Forgotten God
- Author: Francis Chan
- Language: English
- Genre: Christian literature
- Publisher: David C. Cook
- Publication date: 2009
- Publication place: United States
- Pages: 186
- ISBN: 978-1-4347-6795-0

= Forgotten God =

Forgotten God: Reversing Our Tragic Neglect of the Holy Spirit, is a 2009 Christian book written by Francis Chan, the author of bestseller book Crazy Love. It is the second book written by Chan, and is co-authored with Danae Yankoski. This book was published by David C. Cook and was released in the United States in September 2009.

== Content ==
The book is divided up into seven chapters, containing a foreword and an afterword, all intended to help deepen readers' understanding of the Holy Spirit. The seven chapters are as follows:

- Chapter 1: I’ve Got Jesus. Why Do I Need the Spirit?
- Chapter 2: What Are You Afraid Of?
- Chapter 3: Theology of the Holy Spirit 101
- Chapter 4: Why Do You Want Him?
- Chapter 5: A Real Relationship
- Chapter 6: Forget About His Will for Your Life!
- Chapter 7: Supernatural Church

The book also contains an introduction, acknowledgements, a section about the cover, notes, and an excerpt from his previous book, Crazy Love: Overwhelmed by a Relentless God and both books can be downloaded in audiobook form.

== About the Book ==
Forgotten God is not a book that bashes the Christian Church, but states that problems with the Church are obvious. However, the solution, which is the Holy Spirit, is just as obvious. In the book of Acts the Holy Spirit is moving and active, and the people watching were in awe, and when people often talk about churches and people they're usually addressed as good, not as powerful.

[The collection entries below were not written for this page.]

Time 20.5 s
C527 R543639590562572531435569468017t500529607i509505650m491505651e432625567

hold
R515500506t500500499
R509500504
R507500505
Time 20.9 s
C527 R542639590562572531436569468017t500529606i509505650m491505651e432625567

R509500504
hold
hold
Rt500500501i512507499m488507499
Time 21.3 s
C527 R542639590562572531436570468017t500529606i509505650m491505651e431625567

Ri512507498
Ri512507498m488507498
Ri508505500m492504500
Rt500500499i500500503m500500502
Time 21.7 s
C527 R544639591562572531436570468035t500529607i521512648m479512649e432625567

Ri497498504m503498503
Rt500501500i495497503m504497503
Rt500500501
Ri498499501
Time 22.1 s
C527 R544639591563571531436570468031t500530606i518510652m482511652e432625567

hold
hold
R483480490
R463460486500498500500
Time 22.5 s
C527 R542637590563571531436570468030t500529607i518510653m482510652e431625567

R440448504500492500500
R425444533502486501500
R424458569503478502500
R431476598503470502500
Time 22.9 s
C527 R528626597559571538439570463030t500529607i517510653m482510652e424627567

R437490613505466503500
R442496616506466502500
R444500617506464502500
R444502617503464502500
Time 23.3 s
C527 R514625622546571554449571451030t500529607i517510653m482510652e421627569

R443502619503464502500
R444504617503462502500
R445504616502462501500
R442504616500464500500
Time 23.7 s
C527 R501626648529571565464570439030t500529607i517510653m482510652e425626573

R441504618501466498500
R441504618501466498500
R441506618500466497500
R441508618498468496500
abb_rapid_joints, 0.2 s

A follow-up to the message of Crazy Love, Francis Chan offers an invitation to understand, embrace, and follow the Holy Spirit’s guidance in our lives. We sometimes pray to the Father, the Son, and the Holy Spirit, but we often live in awareness of only the first two.

Chan focuses on the character of the Holy Spirit and how He is missing in church. When the Holy Spirit is active, we produce the fruit of the spirit (which is love, joy, peace, patience, kindness, gentleness, and self-control) and that all of these attributes would come out in a supernatural sort of way, concerning our character. There should be a noticeable difference between us and the unbelievers around us when the Holy Spirit is present. Chan talks about how people that attempt to seek out a “balance” as a way of not wanting to have to give ourselves one hundred percent to something, and how in scripture people are supposed to seek the kingdom first. Chan seeks to pursue the Holy Spirit in a biblical way, growing up in a church, in which there wasn't much talk about the Holy Spirit. In response to his first book, Crazy Love, Chan wrote his second book because living out radical lives is impossible without the Holy Spirit. Chan looks to seek out the most obvious interpretations of scripture.

== Reception ==
Publishers Weekly reviewed Forgotten God saying that Francis Chan "passionately pleads with the church to live by the power of the Holy Spirit," but that it lacks depth in most Bible references. Chan has given all royalties from Crazy Love to help children trapped in sex trafficking.